Ele aparece nestes termos em Trás-os-Montes, na faixa fronteiriça de Rio de Onor e
Terras de Miranda, e é mesmo muitas vezes uma mera caixa, à qual se aplicaram
bordões nos dois lados. Em Rio de Onor, o tamboril acompanha a gaita-de-foles nas
mesmas ocasiões em que esta se usa, e toca-se em posição horizontal, com duas
baquetas, ambas sobre a mesma pele; em Terras de Miranda, onde ele é muito
popular e de especial agrado do povo, ele toca-se de igual maneira, com grande maestria, geralmente a acompanhar a dança, com o bombo, a gaita, a fraita, os
ferrinhos, castanholas e «carracas» (conchas de vieiras); mas muitas vezes tocam-no
mesmo sozinho, sem acompanhamento de qualquer outro instrumento, podendo as
pessoas dançar horas sem fim, apenas com o seu rufar.

Foto: O Tamborileiro Virgílio Augusto Cristal a tocar na Eira para um
grupo de bailadores.
O tamboril e flauta, tocados por uma só pessoa, num conjunto instrumental unitário
e coerente, é, em Portugal, uma forma rara e pouco representativa, que existe, pelo
menos actualmente, como vimos, apenas em duas regiões delimitadas e afastadas
uma da outra: em algumas aldeias raianas de Terras de Miranda, no Leste trasmontano,
como elemento instrumental fundamental das festas em que têm lugar — Danças de
Pauliteiros, dos Velhos, Festas de Rapazes, Presépios de Natal, ofícios e certas outras
solenidades religiosas —, a par ou em lugar da gaita-de-foles, em funções de nítido
carácter cerimonial e até litúrgico, e também em funções profanas e lúdicas, fiadeiros
e outras diversões avulsas e acontecimentos de menor vulto, ao serviço da
velha música característica dessa zona; e na faixa alentejana além Guadiana, associado às
festas religiosas patronais ou principais das várias localidades, aí apenas em funções
cerimoniais qualificadas, servindo uma curta fórmula musical puramente ritual, que
nada tem que ver com a música corrente da região. Em cada uma delas, ele mostra
certos caracteres comuns, e, por outro lado, diferenças muito sensíveis.
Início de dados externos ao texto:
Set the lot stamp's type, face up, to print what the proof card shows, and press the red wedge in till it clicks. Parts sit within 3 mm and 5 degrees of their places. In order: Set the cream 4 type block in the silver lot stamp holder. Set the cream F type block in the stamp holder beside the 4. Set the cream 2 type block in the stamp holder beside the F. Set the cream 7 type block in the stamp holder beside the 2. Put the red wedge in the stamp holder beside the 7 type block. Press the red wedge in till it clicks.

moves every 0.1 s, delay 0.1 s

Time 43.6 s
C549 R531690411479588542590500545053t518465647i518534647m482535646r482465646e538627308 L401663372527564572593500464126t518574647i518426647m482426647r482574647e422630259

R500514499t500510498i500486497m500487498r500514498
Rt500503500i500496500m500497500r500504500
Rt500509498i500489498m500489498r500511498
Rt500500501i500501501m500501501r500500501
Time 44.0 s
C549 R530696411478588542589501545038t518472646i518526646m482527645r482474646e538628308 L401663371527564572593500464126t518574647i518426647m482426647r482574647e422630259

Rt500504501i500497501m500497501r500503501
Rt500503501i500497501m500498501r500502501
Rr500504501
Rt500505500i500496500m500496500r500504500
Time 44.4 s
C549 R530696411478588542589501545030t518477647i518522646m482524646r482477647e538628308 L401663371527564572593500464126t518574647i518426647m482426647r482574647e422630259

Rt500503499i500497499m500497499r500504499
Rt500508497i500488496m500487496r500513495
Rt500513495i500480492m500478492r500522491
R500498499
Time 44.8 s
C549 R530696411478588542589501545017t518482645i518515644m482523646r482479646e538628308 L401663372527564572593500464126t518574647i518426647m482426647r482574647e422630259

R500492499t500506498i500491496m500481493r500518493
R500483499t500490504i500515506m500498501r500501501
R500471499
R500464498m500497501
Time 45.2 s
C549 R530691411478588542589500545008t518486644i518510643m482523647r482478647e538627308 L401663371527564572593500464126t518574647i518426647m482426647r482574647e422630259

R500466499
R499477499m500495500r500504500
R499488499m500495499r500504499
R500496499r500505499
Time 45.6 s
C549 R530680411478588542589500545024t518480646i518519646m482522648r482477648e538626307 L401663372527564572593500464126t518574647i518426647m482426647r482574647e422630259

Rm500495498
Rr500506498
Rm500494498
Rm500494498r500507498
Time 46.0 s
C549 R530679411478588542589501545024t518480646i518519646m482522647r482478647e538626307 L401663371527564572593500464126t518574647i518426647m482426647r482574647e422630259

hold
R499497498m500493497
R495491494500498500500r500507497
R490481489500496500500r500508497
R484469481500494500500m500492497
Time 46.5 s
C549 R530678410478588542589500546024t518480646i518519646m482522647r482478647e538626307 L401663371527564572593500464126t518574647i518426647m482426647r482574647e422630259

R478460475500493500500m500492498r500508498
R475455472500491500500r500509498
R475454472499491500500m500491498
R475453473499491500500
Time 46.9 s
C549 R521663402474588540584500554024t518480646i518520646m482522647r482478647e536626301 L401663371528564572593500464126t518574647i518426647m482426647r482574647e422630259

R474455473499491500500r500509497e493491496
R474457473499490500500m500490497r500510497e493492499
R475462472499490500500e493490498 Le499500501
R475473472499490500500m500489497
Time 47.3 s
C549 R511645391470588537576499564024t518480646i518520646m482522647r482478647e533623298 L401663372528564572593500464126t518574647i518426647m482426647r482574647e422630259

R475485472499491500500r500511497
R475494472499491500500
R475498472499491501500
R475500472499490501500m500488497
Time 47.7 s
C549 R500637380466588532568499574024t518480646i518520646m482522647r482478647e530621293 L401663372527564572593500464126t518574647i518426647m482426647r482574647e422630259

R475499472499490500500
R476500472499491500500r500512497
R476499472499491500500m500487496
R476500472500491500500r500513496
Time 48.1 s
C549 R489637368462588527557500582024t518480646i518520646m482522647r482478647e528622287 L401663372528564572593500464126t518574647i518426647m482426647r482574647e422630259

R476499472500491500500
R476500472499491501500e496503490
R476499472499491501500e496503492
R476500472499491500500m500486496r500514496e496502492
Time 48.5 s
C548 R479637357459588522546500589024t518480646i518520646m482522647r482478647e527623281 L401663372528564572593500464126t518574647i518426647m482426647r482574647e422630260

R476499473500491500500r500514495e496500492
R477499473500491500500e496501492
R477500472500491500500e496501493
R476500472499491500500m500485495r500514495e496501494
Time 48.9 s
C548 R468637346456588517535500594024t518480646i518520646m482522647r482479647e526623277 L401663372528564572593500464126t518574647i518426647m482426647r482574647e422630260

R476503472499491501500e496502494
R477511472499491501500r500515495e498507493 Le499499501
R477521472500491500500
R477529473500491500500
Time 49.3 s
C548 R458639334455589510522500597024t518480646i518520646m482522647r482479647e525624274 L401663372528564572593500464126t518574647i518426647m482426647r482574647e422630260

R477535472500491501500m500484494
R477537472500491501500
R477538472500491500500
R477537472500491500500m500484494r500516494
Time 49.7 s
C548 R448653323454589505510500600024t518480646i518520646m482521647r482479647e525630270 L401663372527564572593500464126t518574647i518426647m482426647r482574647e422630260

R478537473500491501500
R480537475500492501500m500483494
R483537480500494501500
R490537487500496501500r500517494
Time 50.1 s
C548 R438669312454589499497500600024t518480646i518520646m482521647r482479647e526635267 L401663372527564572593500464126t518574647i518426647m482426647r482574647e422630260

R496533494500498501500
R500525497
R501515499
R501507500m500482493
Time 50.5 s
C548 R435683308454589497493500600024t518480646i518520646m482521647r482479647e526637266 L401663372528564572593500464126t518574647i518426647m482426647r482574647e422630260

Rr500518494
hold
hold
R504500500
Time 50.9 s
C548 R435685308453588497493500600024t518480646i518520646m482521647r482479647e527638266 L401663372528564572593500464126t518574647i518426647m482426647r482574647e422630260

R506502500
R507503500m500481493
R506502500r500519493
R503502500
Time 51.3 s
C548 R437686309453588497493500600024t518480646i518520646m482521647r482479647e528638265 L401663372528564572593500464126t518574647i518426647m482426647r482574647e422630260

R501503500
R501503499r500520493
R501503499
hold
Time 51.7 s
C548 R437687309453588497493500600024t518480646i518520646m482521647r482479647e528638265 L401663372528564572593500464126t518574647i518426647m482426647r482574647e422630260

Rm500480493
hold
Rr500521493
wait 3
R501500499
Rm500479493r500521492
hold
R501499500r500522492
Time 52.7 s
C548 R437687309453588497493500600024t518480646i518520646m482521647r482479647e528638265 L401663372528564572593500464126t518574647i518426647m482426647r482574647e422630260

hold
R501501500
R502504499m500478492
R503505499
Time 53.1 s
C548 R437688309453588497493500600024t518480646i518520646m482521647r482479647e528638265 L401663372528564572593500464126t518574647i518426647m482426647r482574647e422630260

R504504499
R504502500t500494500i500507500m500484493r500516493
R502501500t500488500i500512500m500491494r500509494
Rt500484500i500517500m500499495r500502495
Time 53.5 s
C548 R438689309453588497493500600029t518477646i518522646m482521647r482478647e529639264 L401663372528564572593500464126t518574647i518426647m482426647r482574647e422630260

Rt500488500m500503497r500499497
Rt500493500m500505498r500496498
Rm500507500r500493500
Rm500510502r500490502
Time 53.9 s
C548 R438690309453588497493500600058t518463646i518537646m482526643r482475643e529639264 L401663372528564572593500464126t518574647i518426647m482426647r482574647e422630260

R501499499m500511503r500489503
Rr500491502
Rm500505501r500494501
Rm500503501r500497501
O pífaro, como instrumento deste conjunto — a flaita ou gaita —, é,
como dissemos, um tipo de flauta doce, com fenda em bisel, por onde se sopra, e com três furos no
topo oposto: dois na face superior, para o indicador — normalmente da esquerda —,
e um na inferior, para o polegar; o instrumento segura-se e toca-se com essa mesma
mão, firmado na boca e, no outro topo, pelo polegar e pelos dedos mínimo e anelar
dessa mão. No Alentejo, ele tem, para esse efeito, umas pequenas molduras apropriadas,
onde encaixam estes dedos: o mínimo por baixo e o anelar por cima. Em Trás-os-Montes, onde tais molduras não existem, o mínimo apenas ampara o pífaro
de topo. O tamboril vai suspenso desse mesmo braço, por uma pequena correia, e é batido com a baqueta única, empunhada pela mão direita. Os
tamboris e flautas dos tamborileiros trasmontanos, a despeito do seu uso cerimonial,
nenhum carácter colectivo possuem. (Extraído
e adaptado do livro "Instrumentos Musicais Populares
Portugueses", de Ernesto de Oliveira e Benjamim Pereira, Gulbenkian,
2000).
O Pivot: Alberto
Jambrina Leal
Alberto
Jambrina Leal é membro fundador do grupo Habas Verdes,
considerada uma das formações de música tradicional mais
interessantes de Espanha., bem como do duo Tradinova.
Sendo
formado como profissional de Piano pelo Conservatório Superior de
Badajoz bem como de Flauta de Pico pelo Conservátorio Profissional de
Salamanca, Jambrina é actualmente coordenador da Escola de Folclore do
Consórcio de Fomento Musical de Zamora.
É também autor do livro “La Gaita y el Tamboril” que reflecte
o panorama da presença da flauta de três buracos ao longo da Península
Ibérica. Em Portugal efectou várias recolhas sobre as diversas tradições
musicais de Trás-os-Montes, tendo centralizado o seu trabalho na tradição
da gaita de foles e flauta tamborileira. Sobre esta o seu trabalho foi
desenvolvido junto de conceituados tocadores do planalto transmontano,
tais como Virgílio Cristal de Constantim e Ângelo Arribas de Freixiosa
com os quais fez algumas gravações.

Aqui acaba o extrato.